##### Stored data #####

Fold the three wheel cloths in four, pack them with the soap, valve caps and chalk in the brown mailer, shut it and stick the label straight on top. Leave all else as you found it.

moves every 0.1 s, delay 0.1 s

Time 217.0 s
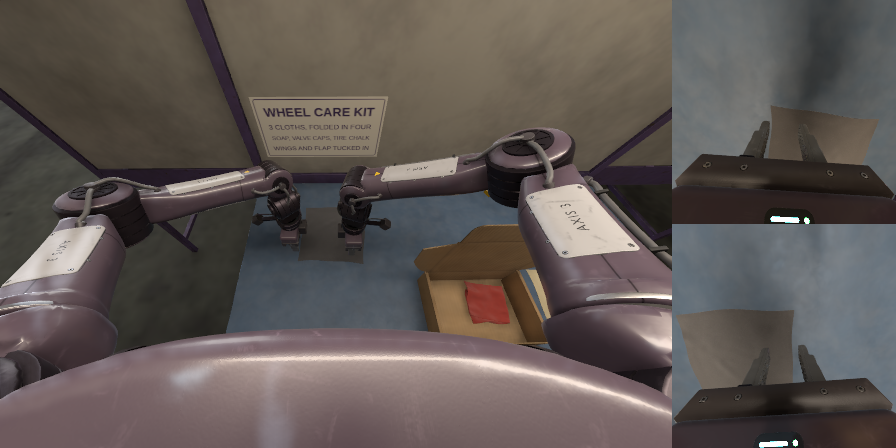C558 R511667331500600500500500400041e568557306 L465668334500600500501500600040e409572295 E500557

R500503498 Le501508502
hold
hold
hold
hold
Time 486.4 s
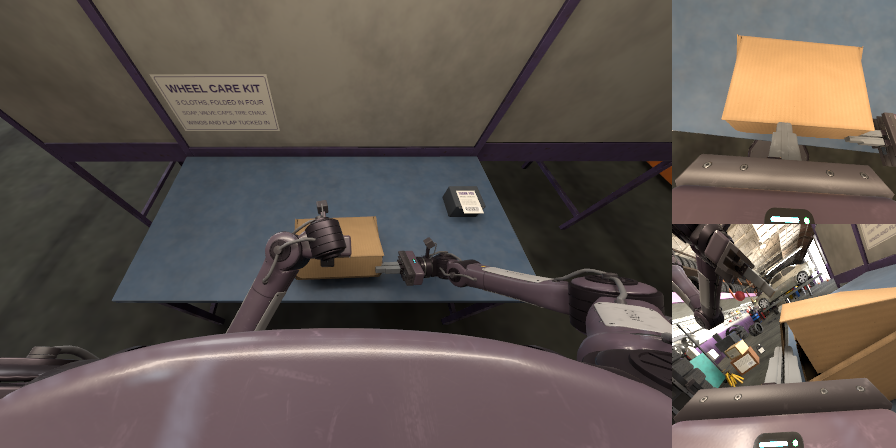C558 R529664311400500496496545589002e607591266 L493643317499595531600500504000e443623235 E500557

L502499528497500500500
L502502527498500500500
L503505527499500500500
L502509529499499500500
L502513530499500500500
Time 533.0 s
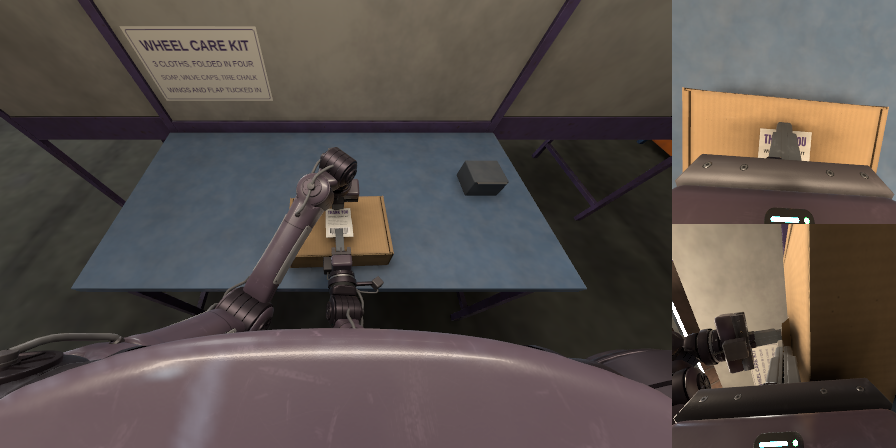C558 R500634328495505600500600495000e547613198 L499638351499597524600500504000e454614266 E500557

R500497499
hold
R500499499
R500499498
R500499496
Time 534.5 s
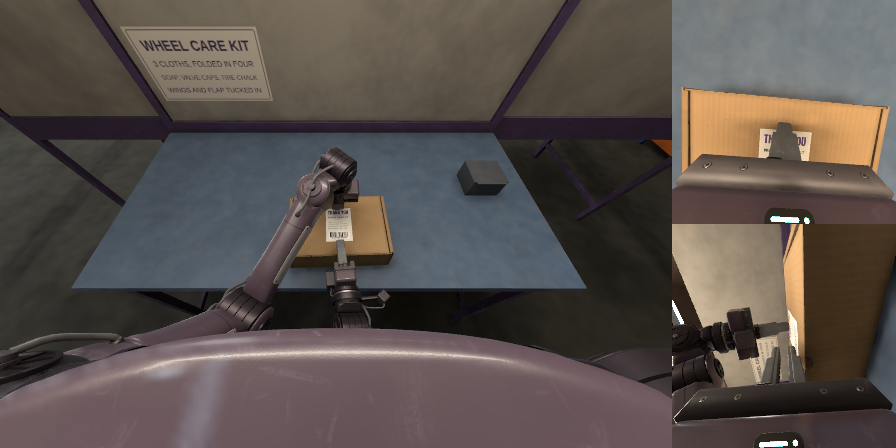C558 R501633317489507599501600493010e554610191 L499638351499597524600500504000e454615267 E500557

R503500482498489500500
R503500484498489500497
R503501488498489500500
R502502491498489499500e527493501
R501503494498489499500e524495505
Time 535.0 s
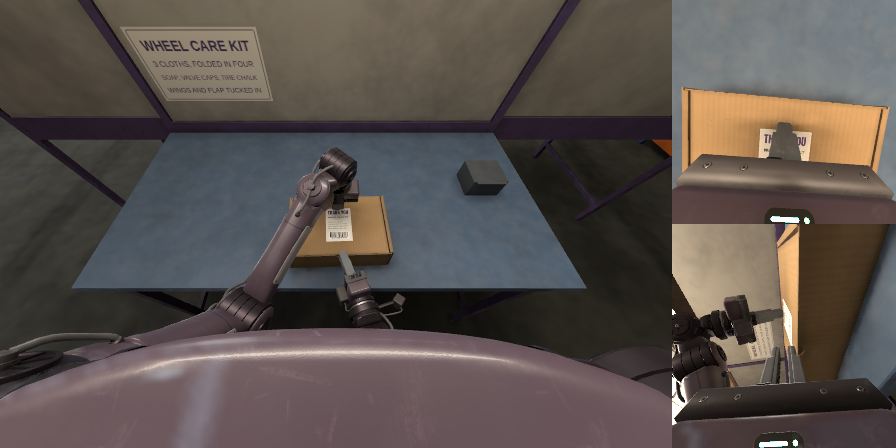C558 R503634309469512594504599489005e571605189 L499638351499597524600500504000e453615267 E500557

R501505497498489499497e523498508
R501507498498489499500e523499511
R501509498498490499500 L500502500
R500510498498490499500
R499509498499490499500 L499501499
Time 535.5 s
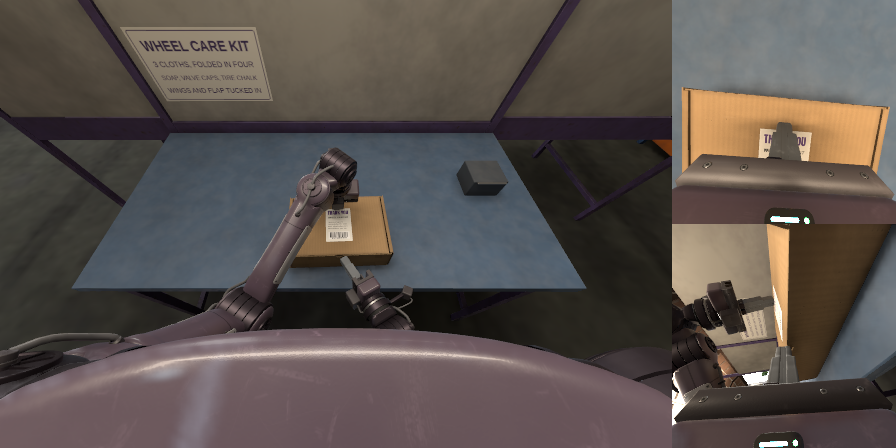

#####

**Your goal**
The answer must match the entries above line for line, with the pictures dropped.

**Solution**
Fold the three wheel cloths in four, pack them with the soap, valve caps and chalk in the brown mailer, shut it and stick the label straight on top. Leave all else as you found it.

moves every 0.1 s, delay 0.1 s

Time 217.0 s
C558 R511667331500600500500500400041e568557306 L465668334500600500501500600040e409572295 E500557

R500503498 Le501508502
hold
hold
hold
hold
Time 486.4 s
C558 R529664311400500496496545589002e607591266 L493643317499595531600500504000e443623235 E500557

L502499528497500500500
L502502527498500500500
L503505527499500500500
L502509529499499500500
L502513530499500500500
Time 533.0 s
C558 R500634328495505600500600495000e547613198 L499638351499597524600500504000e454614266 E500557

R500497499
hold
R500499499
R500499498
R500499496
Time 534.5 s
C558 R501633317489507599501600493010e554610191 L499638351499597524600500504000e454615267 E500557

R503500482498489500500
R503500484498489500497
R503501488498489500500
R502502491498489499500e527493501
R501503494498489499500e524495505
Time 535.0 s
C558 R503634309469512594504599489005e571605189 L499638351499597524600500504000e453615267 E500557

R501505497498489499497e523498508
R501507498498489499500e523499511
R501509498498490499500 L500502500
R500510498498490499500
R499509498499490499500 L499501499
Time 535.5 s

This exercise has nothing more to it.